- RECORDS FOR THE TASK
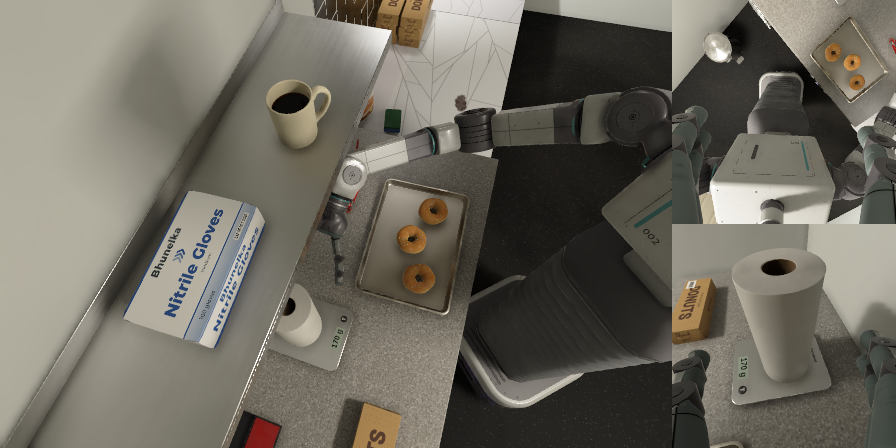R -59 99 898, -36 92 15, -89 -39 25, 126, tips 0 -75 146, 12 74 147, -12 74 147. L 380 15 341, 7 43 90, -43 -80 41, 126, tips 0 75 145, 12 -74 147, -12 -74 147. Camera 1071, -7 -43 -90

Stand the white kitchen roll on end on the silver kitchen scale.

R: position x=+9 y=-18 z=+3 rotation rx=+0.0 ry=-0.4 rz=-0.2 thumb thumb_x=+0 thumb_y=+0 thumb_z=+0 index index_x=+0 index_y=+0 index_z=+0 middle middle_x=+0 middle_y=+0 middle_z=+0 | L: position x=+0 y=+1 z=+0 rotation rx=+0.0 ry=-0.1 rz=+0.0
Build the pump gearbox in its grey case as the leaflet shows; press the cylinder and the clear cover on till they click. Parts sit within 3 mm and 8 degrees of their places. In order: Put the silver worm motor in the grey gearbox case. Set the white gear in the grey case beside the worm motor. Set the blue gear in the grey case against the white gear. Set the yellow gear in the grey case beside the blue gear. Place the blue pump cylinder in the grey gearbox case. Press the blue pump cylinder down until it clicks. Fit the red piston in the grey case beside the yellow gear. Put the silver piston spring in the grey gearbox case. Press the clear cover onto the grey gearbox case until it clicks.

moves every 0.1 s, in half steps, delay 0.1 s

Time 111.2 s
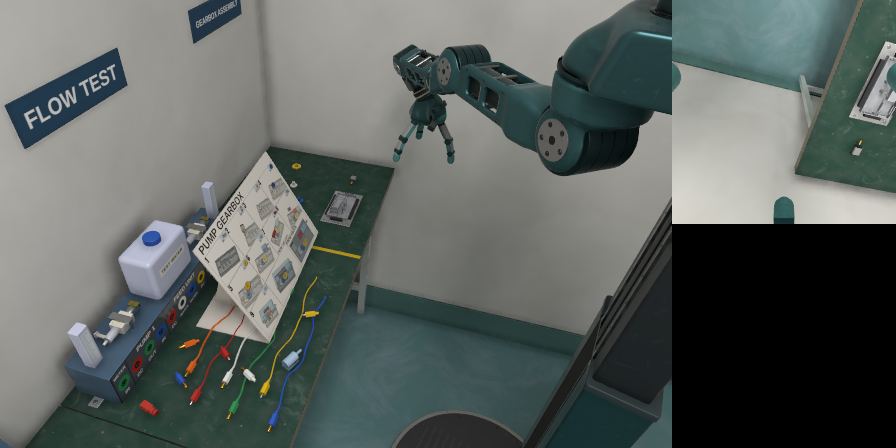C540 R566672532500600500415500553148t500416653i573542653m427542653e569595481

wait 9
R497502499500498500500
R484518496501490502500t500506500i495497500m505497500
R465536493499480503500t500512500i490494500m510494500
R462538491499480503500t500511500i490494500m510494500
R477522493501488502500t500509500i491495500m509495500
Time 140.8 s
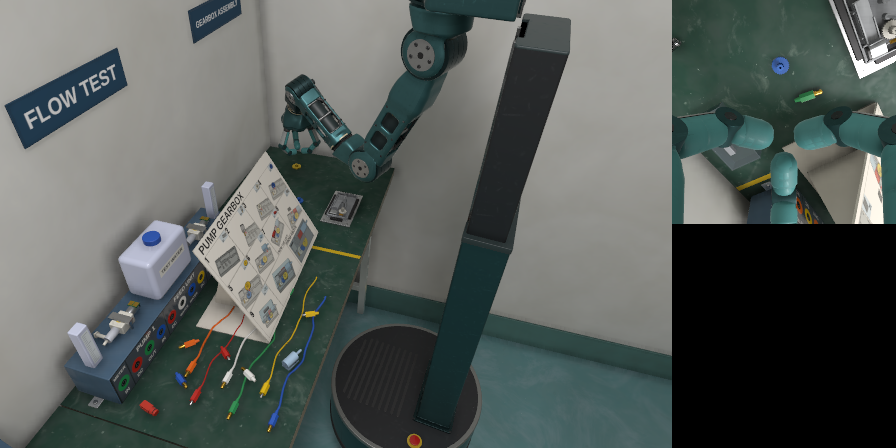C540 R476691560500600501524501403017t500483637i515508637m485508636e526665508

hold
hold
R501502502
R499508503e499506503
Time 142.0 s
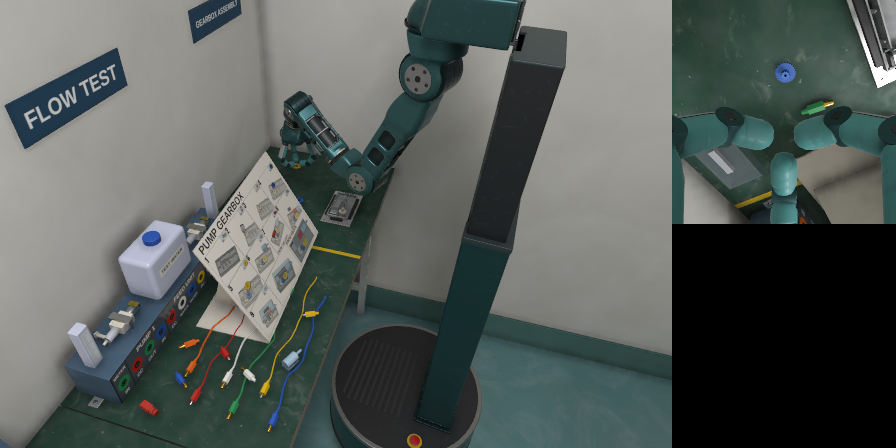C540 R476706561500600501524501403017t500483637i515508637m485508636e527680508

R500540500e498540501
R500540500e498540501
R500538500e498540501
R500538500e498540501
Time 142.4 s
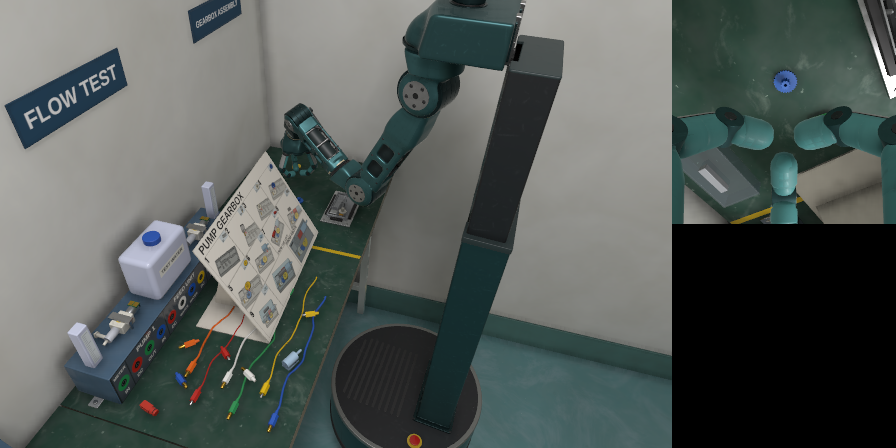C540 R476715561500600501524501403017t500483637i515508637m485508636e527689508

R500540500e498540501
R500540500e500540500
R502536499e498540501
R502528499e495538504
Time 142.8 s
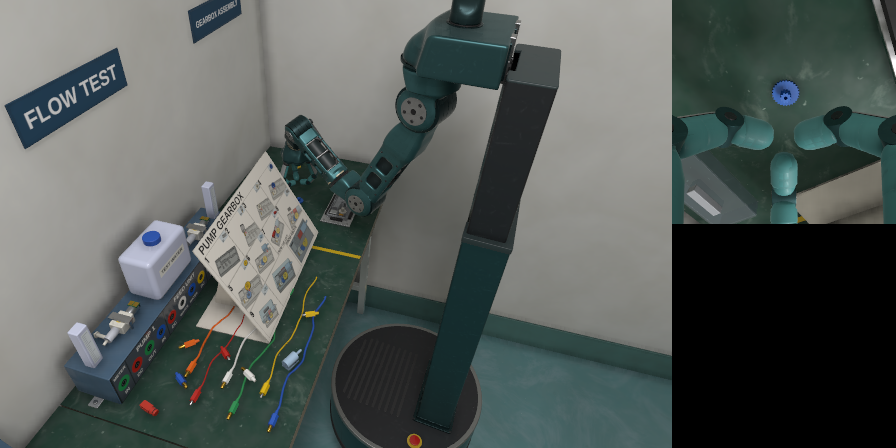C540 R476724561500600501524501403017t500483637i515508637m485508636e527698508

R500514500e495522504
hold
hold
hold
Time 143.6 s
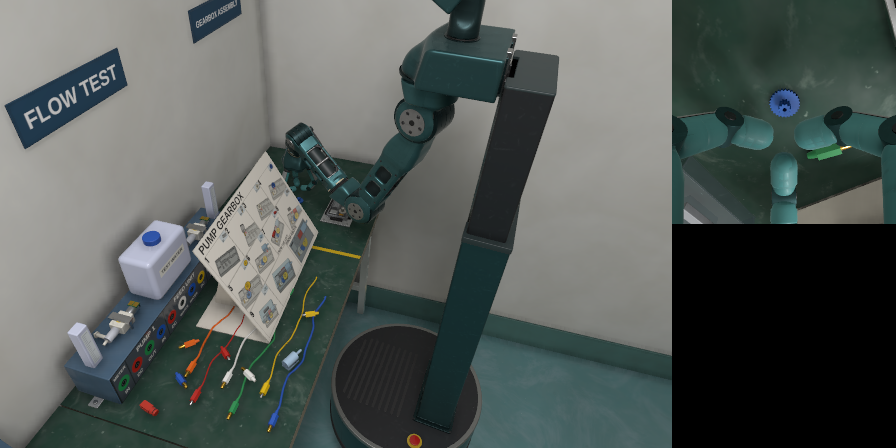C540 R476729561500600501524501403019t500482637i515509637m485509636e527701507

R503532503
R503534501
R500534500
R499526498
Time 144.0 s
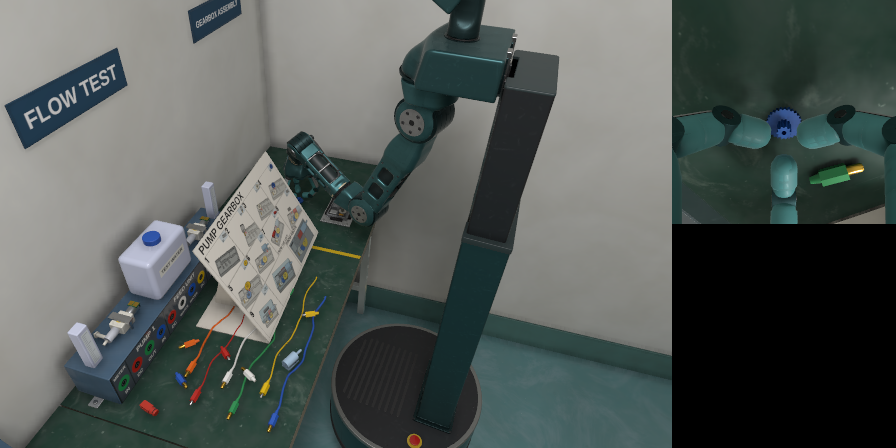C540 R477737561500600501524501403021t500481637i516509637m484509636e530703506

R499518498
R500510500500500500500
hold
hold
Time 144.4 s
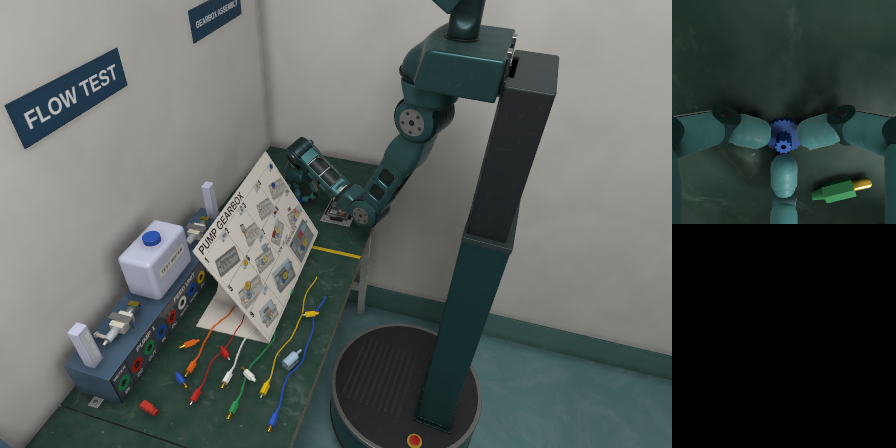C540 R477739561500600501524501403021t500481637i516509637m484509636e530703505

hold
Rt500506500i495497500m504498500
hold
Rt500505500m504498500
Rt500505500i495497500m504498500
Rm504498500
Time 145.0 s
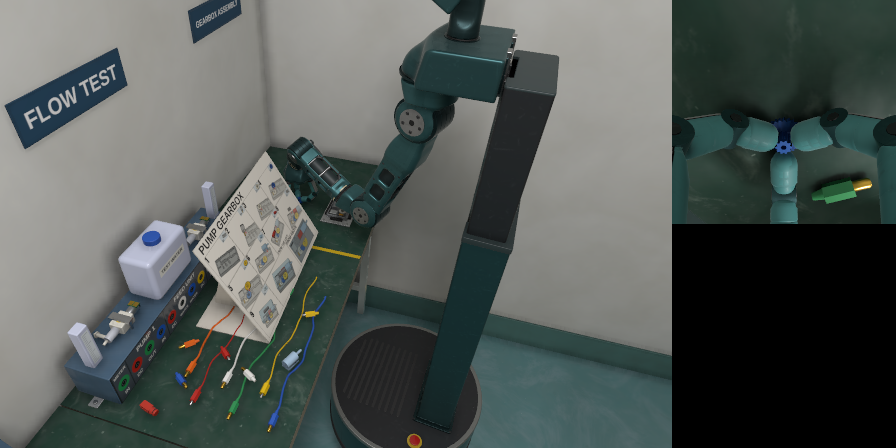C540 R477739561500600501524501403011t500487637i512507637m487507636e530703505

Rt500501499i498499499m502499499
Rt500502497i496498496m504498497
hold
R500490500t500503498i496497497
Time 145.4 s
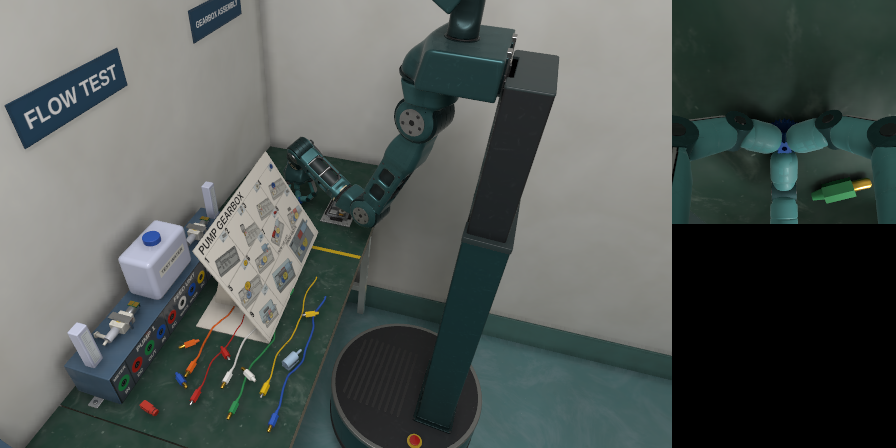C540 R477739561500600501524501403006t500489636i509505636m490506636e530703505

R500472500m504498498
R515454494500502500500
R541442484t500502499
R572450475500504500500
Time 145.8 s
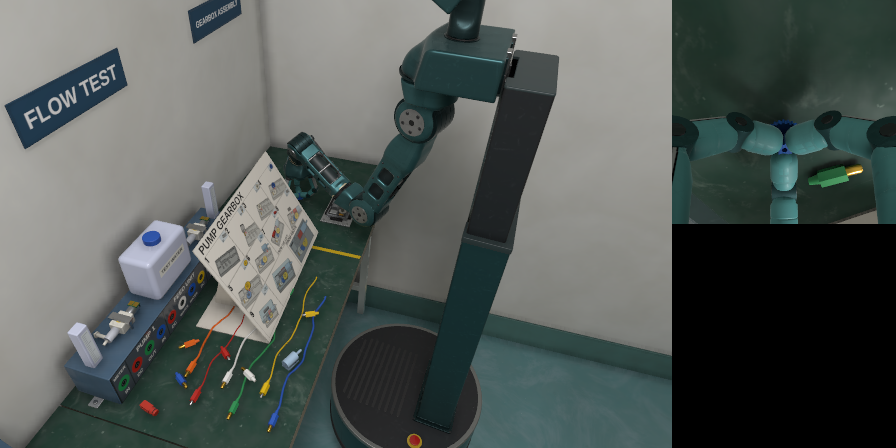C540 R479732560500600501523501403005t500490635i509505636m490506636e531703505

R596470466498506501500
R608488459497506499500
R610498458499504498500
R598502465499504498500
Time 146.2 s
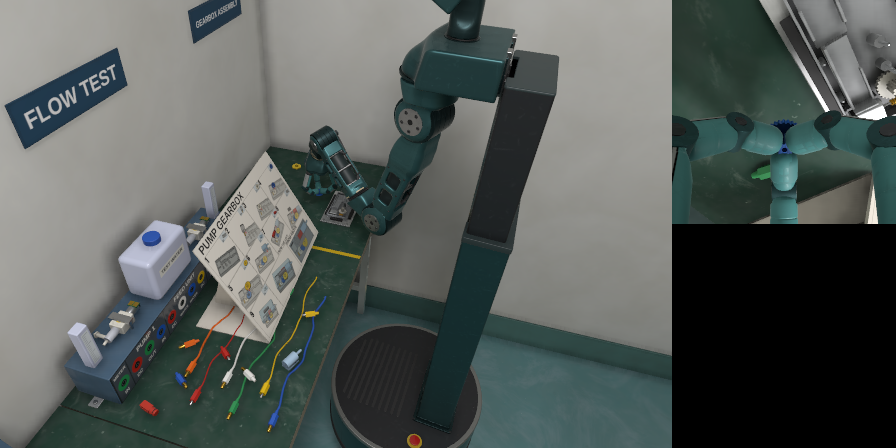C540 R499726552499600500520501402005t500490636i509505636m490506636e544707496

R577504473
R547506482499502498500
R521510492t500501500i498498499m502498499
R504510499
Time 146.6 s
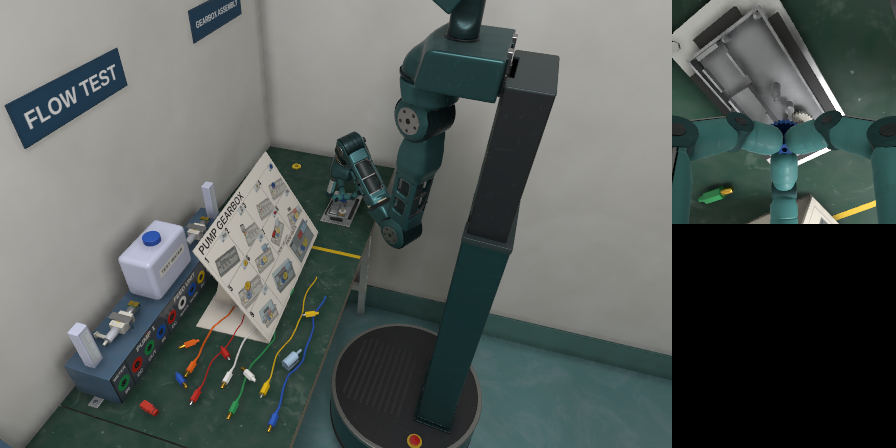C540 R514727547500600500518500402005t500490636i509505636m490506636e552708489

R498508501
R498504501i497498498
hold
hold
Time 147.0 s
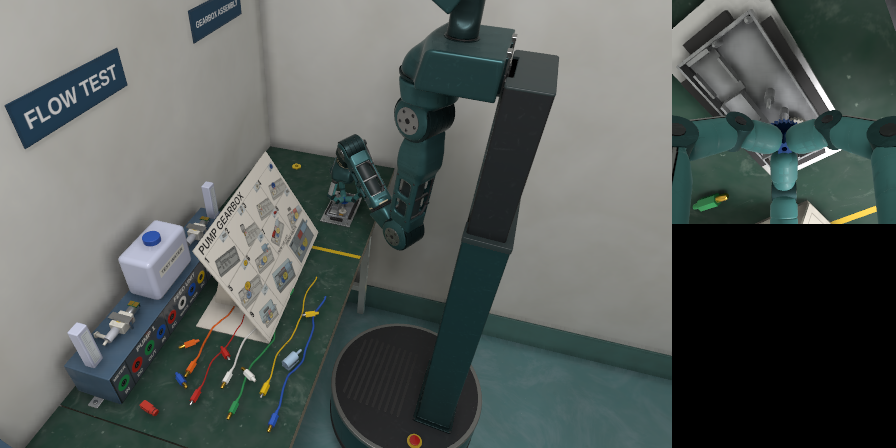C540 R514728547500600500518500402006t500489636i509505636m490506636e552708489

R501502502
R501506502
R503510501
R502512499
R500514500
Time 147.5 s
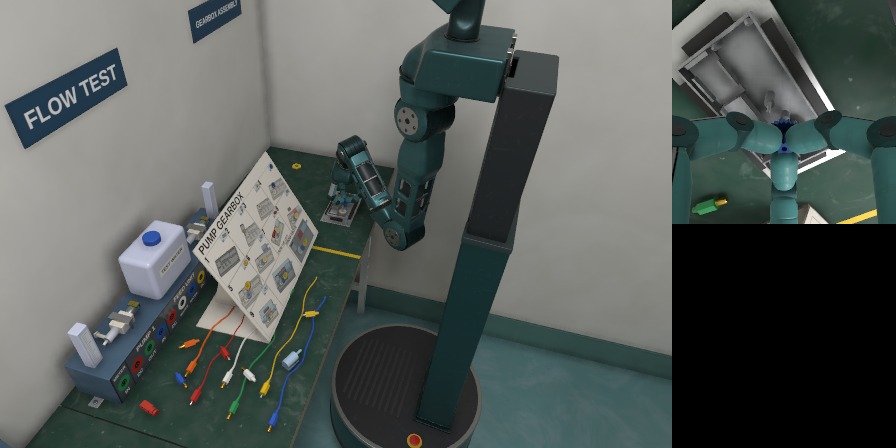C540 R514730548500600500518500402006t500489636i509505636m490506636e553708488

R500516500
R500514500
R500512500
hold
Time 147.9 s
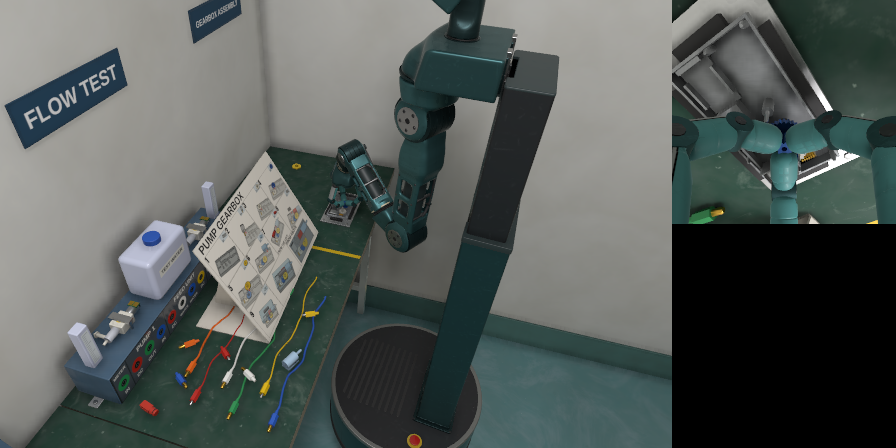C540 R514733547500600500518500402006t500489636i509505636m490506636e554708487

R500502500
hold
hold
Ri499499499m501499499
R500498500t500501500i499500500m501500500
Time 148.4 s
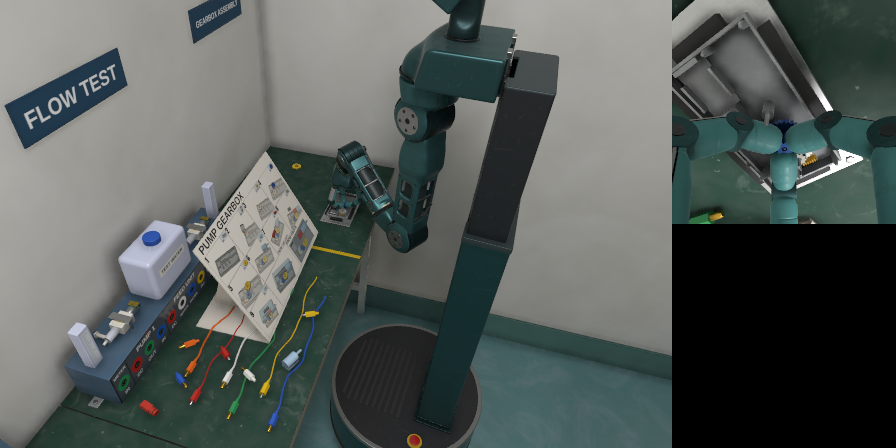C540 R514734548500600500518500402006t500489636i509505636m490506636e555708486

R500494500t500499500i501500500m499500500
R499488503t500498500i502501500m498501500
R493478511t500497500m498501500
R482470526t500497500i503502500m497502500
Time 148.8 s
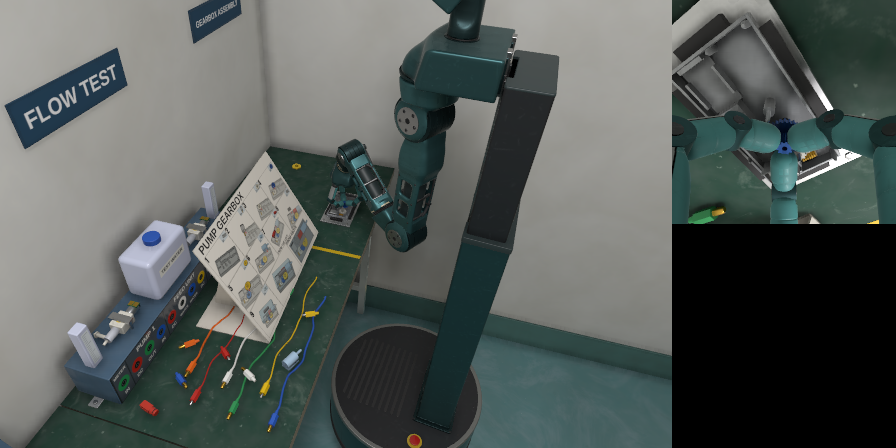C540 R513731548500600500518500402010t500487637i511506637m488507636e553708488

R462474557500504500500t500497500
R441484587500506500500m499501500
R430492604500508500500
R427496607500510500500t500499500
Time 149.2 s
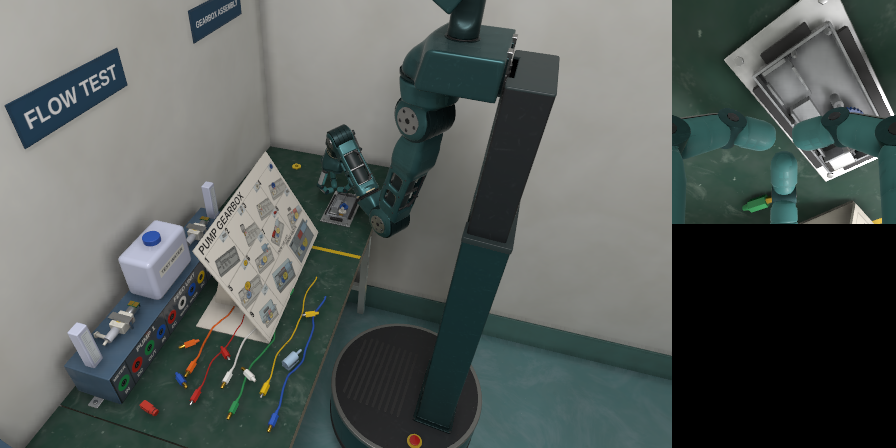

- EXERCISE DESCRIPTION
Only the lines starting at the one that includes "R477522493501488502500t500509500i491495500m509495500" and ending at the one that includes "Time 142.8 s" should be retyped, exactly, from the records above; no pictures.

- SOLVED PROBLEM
R477522493501488502500t500509500i491495500m509495500
Time 140.8 s
C540 R476691560500600501524501403017t500483637i515508637m485508636e526665508

hold
hold
R501502502
R499508503e499506503
Time 142.0 s
C540 R476706561500600501524501403017t500483637i515508637m485508636e527680508

R500540500e498540501
R500540500e498540501
R500538500e498540501
R500538500e498540501
Time 142.4 s
C540 R476715561500600501524501403017t500483637i515508637m485508636e527689508

R500540500e498540501
R500540500e500540500
R502536499e498540501
R502528499e495538504
Time 142.8 s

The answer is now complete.